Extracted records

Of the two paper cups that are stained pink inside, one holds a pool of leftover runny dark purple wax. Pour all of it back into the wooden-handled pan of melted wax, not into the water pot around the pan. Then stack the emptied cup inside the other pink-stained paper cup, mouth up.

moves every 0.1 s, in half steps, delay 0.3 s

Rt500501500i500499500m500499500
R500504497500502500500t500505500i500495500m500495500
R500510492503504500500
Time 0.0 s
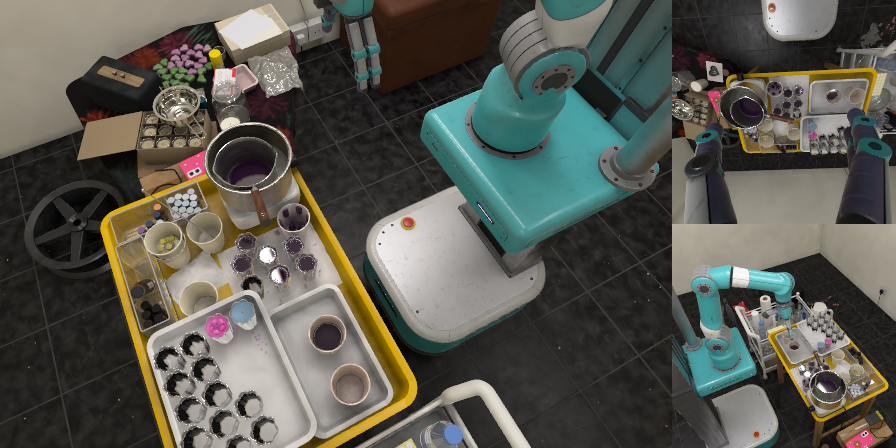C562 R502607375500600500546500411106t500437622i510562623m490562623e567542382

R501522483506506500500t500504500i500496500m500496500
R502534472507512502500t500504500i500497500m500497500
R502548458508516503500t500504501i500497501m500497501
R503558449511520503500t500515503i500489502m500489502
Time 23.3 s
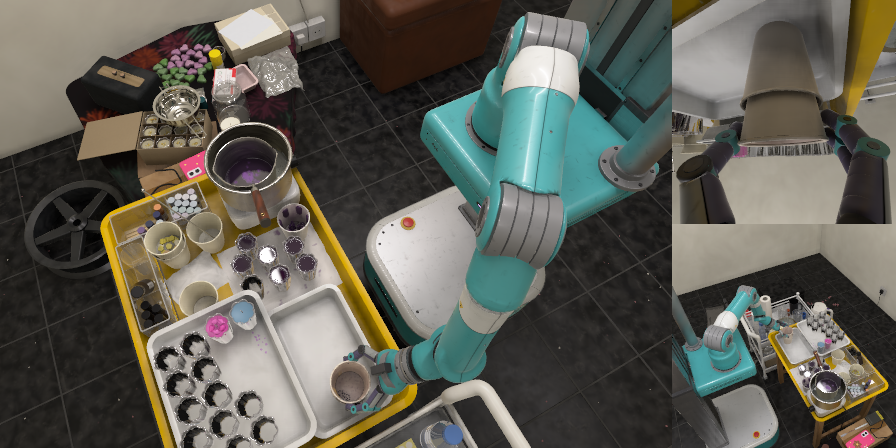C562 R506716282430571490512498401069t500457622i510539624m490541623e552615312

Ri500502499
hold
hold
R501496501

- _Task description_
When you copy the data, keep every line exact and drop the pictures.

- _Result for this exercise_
Of the two paper cups that are stained pink inside, one holds a pool of leftover runny dark purple wax. Pour all of it back into the wooden-handled pan of melted wax, not into the water pot around the pan. Then stack the emptied cup inside the other pink-stained paper cup, mouth up.

moves every 0.1 s, in half steps, delay 0.3 s

Rt500501500i500499500m500499500
R500504497500502500500t500505500i500495500m500495500
R500510492503504500500
Time 0.0 s
C562 R502607375500600500546500411106t500437622i510562623m490562623e567542382

R501522483506506500500t500504500i500496500m500496500
R502534472507512502500t500504500i500497500m500497500
R502548458508516503500t500504501i500497501m500497501
R503558449511520503500t500515503i500489502m500489502
Time 23.3 s
C562 R506716282430571490512498401069t500457622i510539624m490541623e552615312

Ri500502499
hold
hold
R501496501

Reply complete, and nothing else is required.